Personal details
- Born: 11 March 1953 Arin, Bandipore, Jammu and Kashmir
- Died: 4 November 1998 (aged 45) Arin, Bandipore, Jammu and Kashmir
- Other political affiliations: Jamaat-e-Islami, Al Barq, Muslim United Front (MUF), Student Islamic Organisation (SIO), Islamic Students League (ISL), Muslim Mutahida Mahaz (MMM), Jammu and Kashmir Liberation Front (JKLF)
- Education: Ph.D. in Iqbalism from Jawaharlal Nehru University
- Occupation: Diplomat, Scholar, Editor

= Ghulam Qadir Wani =

Kashmiri scholar and diplomat

Ghulam Qadir Wani (11 March 1953 – 4 November 1998) was a Kashmiri scholar, diplomat and co-founder of Muslim United Front, He was also described as "the top Jamaat-e-Islami ideologue".

==Early life==
Wani was born in a middle-class family in Arin in north Kashmir's township of Bandipore. He was a product of Jamaat-e-Islami. As early as 8th grade he wrote an article in Srinagar Times about feudalism brought him to the attention of the group. He pursued a master's degree in English from Kashmir University and later completed a doctorate on Iqbalism from Jawahar Lal Nehru University, Delhi.

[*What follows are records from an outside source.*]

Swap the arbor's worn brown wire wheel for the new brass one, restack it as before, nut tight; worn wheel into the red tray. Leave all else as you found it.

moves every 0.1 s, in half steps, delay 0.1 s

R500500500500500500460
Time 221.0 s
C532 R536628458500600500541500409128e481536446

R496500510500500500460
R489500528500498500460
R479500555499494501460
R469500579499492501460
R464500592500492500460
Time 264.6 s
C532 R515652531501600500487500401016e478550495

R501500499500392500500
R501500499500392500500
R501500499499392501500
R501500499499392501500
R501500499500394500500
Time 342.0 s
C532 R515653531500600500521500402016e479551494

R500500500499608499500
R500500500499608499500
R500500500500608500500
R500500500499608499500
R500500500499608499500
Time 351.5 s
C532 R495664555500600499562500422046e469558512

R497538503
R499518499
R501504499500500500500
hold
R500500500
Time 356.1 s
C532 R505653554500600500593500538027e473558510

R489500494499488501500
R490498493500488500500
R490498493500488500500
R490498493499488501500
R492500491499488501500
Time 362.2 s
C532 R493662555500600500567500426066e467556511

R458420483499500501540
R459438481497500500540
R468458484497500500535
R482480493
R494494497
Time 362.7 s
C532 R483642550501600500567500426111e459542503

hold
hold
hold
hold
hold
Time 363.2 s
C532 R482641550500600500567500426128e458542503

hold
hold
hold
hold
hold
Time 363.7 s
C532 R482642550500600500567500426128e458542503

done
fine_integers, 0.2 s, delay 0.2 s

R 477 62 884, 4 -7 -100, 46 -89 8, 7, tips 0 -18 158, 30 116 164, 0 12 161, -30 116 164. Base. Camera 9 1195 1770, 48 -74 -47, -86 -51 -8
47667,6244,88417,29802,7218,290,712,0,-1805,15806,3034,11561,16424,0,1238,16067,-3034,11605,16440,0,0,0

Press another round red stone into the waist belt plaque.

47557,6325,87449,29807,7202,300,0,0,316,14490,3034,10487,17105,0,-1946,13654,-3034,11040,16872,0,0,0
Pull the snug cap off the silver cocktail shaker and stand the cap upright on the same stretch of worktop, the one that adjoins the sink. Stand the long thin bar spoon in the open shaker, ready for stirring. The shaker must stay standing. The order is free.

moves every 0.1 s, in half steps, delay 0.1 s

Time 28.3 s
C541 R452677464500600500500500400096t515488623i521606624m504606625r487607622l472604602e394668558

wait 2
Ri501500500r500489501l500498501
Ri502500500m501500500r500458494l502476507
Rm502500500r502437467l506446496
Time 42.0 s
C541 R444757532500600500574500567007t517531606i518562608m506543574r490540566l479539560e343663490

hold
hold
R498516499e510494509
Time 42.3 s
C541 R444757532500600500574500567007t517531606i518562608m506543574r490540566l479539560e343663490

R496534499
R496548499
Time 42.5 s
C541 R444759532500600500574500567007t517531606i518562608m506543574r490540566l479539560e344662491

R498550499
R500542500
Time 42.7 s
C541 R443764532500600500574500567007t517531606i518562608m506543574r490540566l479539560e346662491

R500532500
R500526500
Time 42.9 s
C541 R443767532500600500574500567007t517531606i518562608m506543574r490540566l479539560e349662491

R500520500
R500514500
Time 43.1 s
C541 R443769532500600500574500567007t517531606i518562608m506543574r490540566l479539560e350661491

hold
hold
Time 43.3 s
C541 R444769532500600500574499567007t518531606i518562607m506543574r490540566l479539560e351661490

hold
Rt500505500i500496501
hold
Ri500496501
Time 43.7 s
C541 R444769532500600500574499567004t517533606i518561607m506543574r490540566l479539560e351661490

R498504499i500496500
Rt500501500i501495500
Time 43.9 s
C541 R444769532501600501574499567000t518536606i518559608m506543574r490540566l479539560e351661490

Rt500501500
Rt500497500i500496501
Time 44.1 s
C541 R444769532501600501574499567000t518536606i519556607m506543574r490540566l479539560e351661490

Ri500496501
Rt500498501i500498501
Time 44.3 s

Wani spent six months in 1973 in the Bagh-e-Mehtab Interrogation Centre, working against the Indira Shiekh Accord that was underway through Beg Parthasthi dialogue. In 1982 Shiekh Abdullah offered him a berth in the state Cabinet as Education minister, but he declined.

==Career==
Wani fought on both the political and military fronts. He had also joined Al Barq. During his political career he held positions in various organisations of the resistance front.

He edited Jamaat's journal for several years after he completing his doctorate. He remained editor in chief of Daily Uqaab. On 23 March 1986 (Pak Day) he wrote an article that received so much viewership that Uqaab was sold in black at 59 Rs per copy.

He was closely associated with Muslim United Front (MUF) and was among the pioneers of Student Islamic Organisation (SIO) and acted in the capacity of district president. He was the founder patron of Islamic Students League (ISL) and General Secretary of Muslim Mutahida Mahaz (MMM) that he founded with Qazi Nisar who opposed Farooq Abdullah in 1986 state Assembly elections.

In 1988 he joined Jklf as its publicity Secretary. He wrote the group's constitution. Before that the commander in chief of Jklf Ammanullah Khan group in Kashmir Bashart Raza, Nisar Telbali and dozens of colleagues were attached to him. After the arrest of Yaseen Malik he rejoined ISL and has led ISL since 1992 in AJK.

In 1995 visited Bradford, UK for a meeting using a Pakistani passport. Later that year he returned home, he was said to have displayed disillusionment with many aspects of the movement and decided to stay away from politics.

==Death==
On the evening of 4 November 1998 Ikhwan pro-India militia-affiliated gunmen barged into his house in Arin Bandipora and opened fire at close range. Wani's niece was killed instantly, while the leader succumbed to his injuries on the way to the hospital. His daughter and a servant were injured in the incident.